SegmentCreatorFacetAutomaton Class Reference

Findlet that generates segments within clusters based on a cellular automaton on triples of hits. More...

#include <SegmentCreatorFacetAutomaton.h>

Inheritance diagram for SegmentCreatorFacetAutomaton:

Public Types
using	IOTypes
	Types that should be served to apply on invocation.
using	IOVectors
	Vector types that should be served to apply on invocation.

Public Member Functions
std::string	getDescription () final
	Short description of the findlet.
void	exposeParameters (ModuleParamList *moduleParamList, const std::string &prefix) final
	Expose the parameters to a module.
void	apply (const std::vector< CDCFacet > &inputFacets, const std::vector< WeightedRelation< const CDCFacet > > &inputFacetRelations, std::vector< CDCSegment2D > &outputSegments) final
	Main function of the segment finding by the cellular automaton.
virtual void	apply (ToVector< AIOTypes > &... ioVectors)=0
	Main function executing the algorithm.
void	initialize () override
	Receive and dispatch signal before the start of the event processing.
void	beginRun () override
	Receive and dispatch signal for the beginning of a new run.
void	beginEvent () override
	Receive and dispatch signal for the start of a new event.
void	endRun () override
	Receive and dispatch signal for the end of the run.
void	terminate () override
	Receive and dispatch Signal for termination of the event processing.

Protected Types
using	ToVector
	Short hand for ToRangeImpl.

Protected Member Functions
void	addProcessingSignalListener (ProcessingSignalListener *psl)
	Register a processing signal listener to be notified.
int	getNProcessingSignalListener ()
	Get the number of currently registered listeners.

Private Types
using	Super
	Type of the base class.

Private Attributes
bool	m_param_searchReversed = false
	Parameter : Switch to construct the reversed segment if it is available in the facet graph as well.
bool	m_param_searchAlias = true
	Parameter : Switch to construct the alias segment if it is available in the facet graph as well.
bool	m_param_relaxSingleLayerSearch = true
	Parameter : Switch to relax the alias and reverse search for segments contained in a single layer.
bool	m_param_allSingleAliases = false
	Paraneter : Switch to activate the write out of all available orientations of single facet segments.
MultipassCellularPathFinder< const CDCFacet >	m_cellularPathFinder
	Instance of the cellular automaton path finder.
std::vector< Path< const CDCFacet > >	m_facetPaths
	Memory for the facet paths generated from the graph.
std::vector< ProcessingSignalListener * >	m_subordinaryProcessingSignalListeners
	References to subordinary signal processing listener contained in this findlet.
bool	m_initialized
	Flag to keep track whether initialization happened before.
bool	m_terminated
	Flag to keep track whether termination happened before.
std::string	m_initializedAs
	Name of the type during initialisation.

Detailed Description

Findlet that generates segments within clusters based on a cellular automaton on triples of hits.

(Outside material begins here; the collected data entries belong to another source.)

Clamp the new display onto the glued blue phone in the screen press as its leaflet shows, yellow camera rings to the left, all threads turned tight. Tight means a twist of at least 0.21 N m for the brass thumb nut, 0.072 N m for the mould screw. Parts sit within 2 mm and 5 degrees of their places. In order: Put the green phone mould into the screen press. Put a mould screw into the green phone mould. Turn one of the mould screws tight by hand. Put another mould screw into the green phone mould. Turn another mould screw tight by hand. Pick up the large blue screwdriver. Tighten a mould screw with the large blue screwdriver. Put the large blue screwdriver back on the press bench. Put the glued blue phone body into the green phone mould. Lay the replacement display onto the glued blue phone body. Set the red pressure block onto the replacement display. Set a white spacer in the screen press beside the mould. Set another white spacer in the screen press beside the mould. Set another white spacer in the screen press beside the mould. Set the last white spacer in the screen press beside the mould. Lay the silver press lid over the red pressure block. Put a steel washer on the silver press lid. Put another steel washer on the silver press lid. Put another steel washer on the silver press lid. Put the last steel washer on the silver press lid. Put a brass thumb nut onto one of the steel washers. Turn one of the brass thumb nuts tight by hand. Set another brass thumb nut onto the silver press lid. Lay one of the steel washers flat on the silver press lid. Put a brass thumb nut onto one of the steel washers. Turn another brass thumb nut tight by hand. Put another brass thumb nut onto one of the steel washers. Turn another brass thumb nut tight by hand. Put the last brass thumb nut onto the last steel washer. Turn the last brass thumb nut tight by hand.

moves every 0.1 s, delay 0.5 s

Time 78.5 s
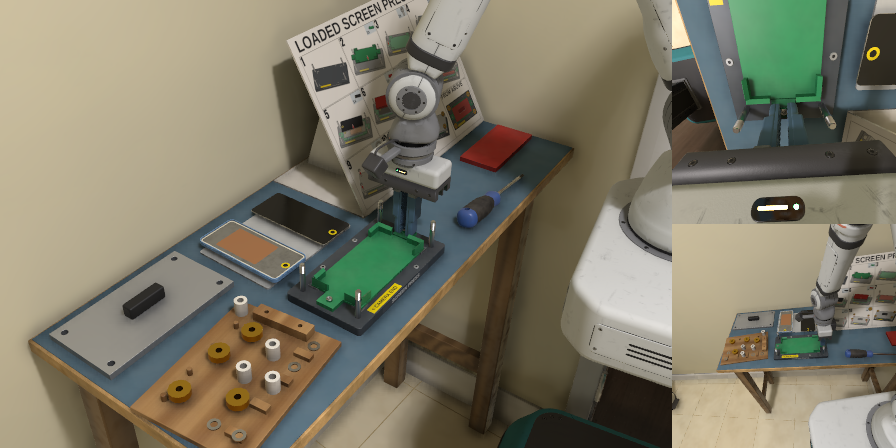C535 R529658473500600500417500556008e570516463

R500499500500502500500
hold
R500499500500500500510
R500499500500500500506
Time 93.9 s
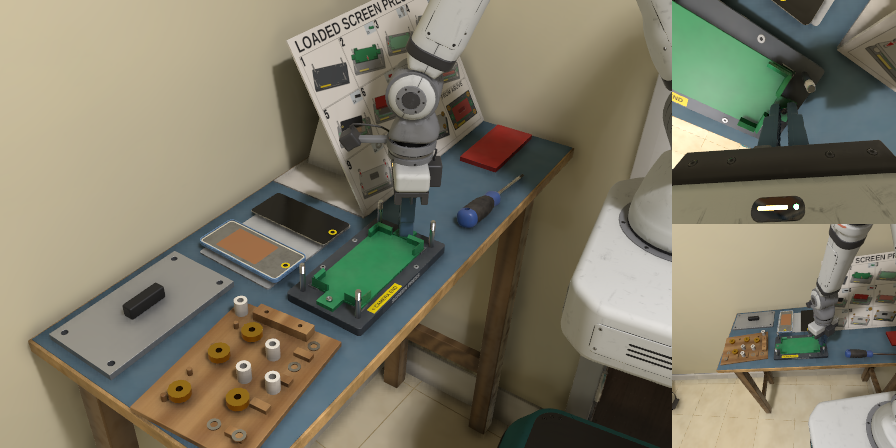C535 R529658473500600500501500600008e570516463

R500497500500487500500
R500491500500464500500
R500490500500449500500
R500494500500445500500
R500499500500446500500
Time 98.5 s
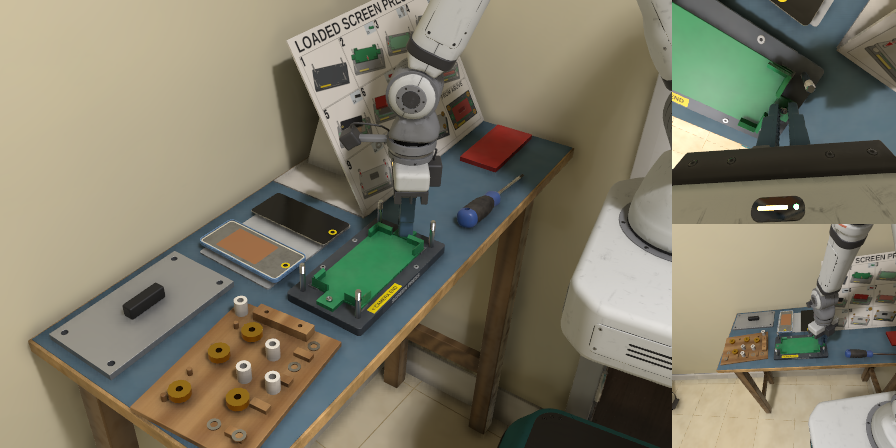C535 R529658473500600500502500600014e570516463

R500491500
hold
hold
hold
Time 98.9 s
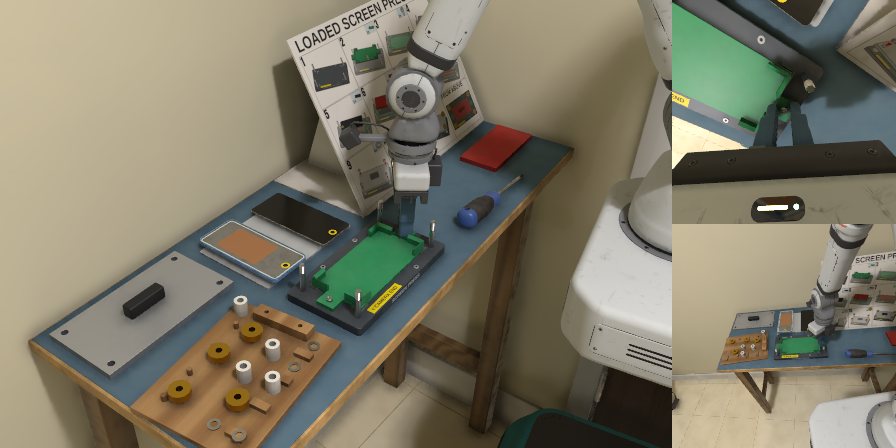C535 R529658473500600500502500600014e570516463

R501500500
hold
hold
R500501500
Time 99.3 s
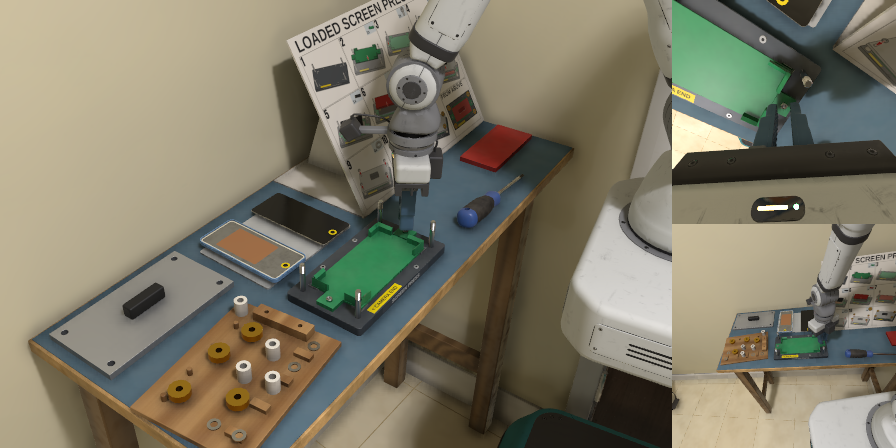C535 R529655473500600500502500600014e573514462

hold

Definition at line 31 of file SegmentCreatorFacetAutomaton.h.

Member Typedef Documentation

IOTypes

using IOTypes

inherited

Types that should be served to apply on invocation.

Definition at line 30 of file Findlet.h.

IOVectors

using IOVectors

inherited

Vector types that should be served to apply on invocation.

Definition at line 53 of file Findlet.h.

Super

using Super

private

Initial value:

 
        Findlet<const CDCFacet, const WeightedRelation<const CDCFacet>, CDCSegment2D>

Type of the base class.

Definition at line 36 of file SegmentCreatorFacetAutomaton.h.

ToVector

using ToVector

protectedinherited

Short hand for ToRangeImpl.

Definition at line 49 of file Findlet.h.

Member Function Documentation

addProcessingSignalListener()

void addProcessingSignalListener ( ProcessingSignalListener * psl )

protectedinherited

Register a processing signal listener to be notified.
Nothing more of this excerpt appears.